Se qualcuno ha causato la morte del vostro cane o gatto, sappiate che questo danno secondo la legge va risarcito in misura anche maggiore del valore commerciale dell’animale stesso.
Un elemento certo secondario rispetto al dolore della dipartita del nostro amico del cuore, ma pur sempre da tenere in considerazione.
A stabilirlo è stato infatti in tempi recenti il Tribunale di Vicenza, con una sentenza che ha stabilito un importante precedente e che chiarisce un punto già palese ai possessori di animali e domestici : questi ultimi, spiega infatti la sentenza, non sono solo animali di compagnia ma parte del cuore del loro padrone.
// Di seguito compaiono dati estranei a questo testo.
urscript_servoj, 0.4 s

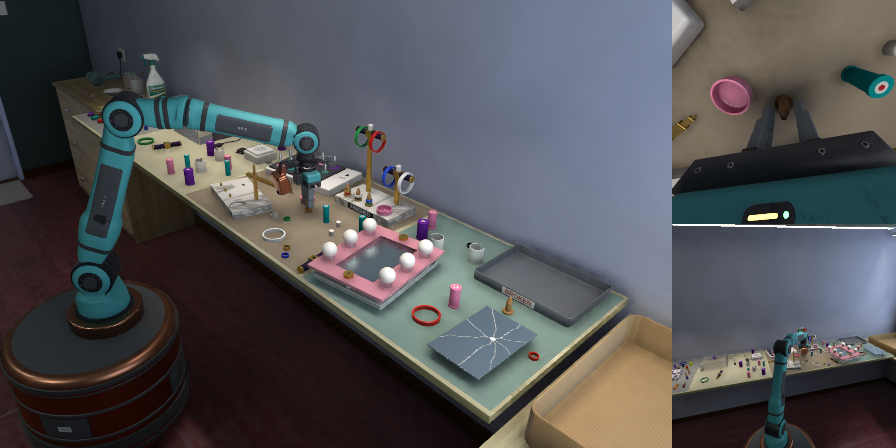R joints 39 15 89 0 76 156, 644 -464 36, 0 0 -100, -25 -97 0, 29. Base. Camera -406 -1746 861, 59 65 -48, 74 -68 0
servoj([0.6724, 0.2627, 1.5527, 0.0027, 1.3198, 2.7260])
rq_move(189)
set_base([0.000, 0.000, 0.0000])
Non a caso del resto la giurisprudenza li chiama «animali d’affezione» per distinguerli dagli animali sfruttati per fini produttivi (una mandria di mucche, un gregge di pecore, un allevamento di trote, ecc.).
Tanto è vero che i primi non possono essere pignorati dai creditori, mentre i secondi sì. Affetto o amore che sia, chi perde un animale domestico soffre. E questa sofferenza va risarcita da chi ne ha causato la morte o lo smarrimento.
Detto risarcimento, quindi, si aggiunge poi al valore commerciale dell’animale che pure andrà risarcito.
Nel 2008 la Cassazione (Cass. sent. n. 26972/08) ha emesso due importanti sentenze con lo scopo di impedire la proliferazione di risarcimenti per lesioni modeste, che non trovano tutela nella Costituzione o per comportamenti che non costituiscono reato.
Questo perché la fantasia e l’originalità di molti giudici aveva fatto sì che, nelle aule dei tribunali, si inventassero ogni volta nuove forme di voci di danno. In altre parole, è stata cancellata la possibilità chiedere un risarcimento per un taglio di capelli errato o per lo stress causato da una pratica al Comune.
Il risarcimento è stato così confinato a due sole ipotesi: il danno patrimoniale (quello cioè per le spese sopportate e il mancato guadagno) e quello non patrimoniale nelle sue componenti del danno biologico (la lesione all’integrità fisica o psichica), il danno morale (la sofferenza causata dal fatto illecito), il danno esistenziale (la compromissione alle relazioni sociali, alla serenità familiare, ecc.).
Ora però l’atteggiamento verso gli animali è cambiato anche nell’atteggiamento del legislatore, il quale con una riforma del 2004 ha introdotto nuovi reati per l’uccisione ed il maltrattamento degli animali. La perdita di un cane o di un gatto non è una questione insignificante, ma la lesione di uno dei «diritti inviolabili» della persona come sanciti dalla Costituzione. Il rapporto con gli animali domestici deve essere considerato «una relazione con esseri viventi» perché è anche con essi che si forma e cresce la persona.
Nel caso di specie è stata condannata una clinica per aver fatto scappare un cane che era ricoverato presso la struttura. L’animale non era stato più ritrovato. La responsabilità dei responsabili ha così coperto la sofferenza morale dei padroni, una coppia che aveva preso il cane da un canile. Non c’è più quindi una differenza, nell’entità del risarcimento morale, tra animale di razza e bastardino se non il prezzo di acquisto.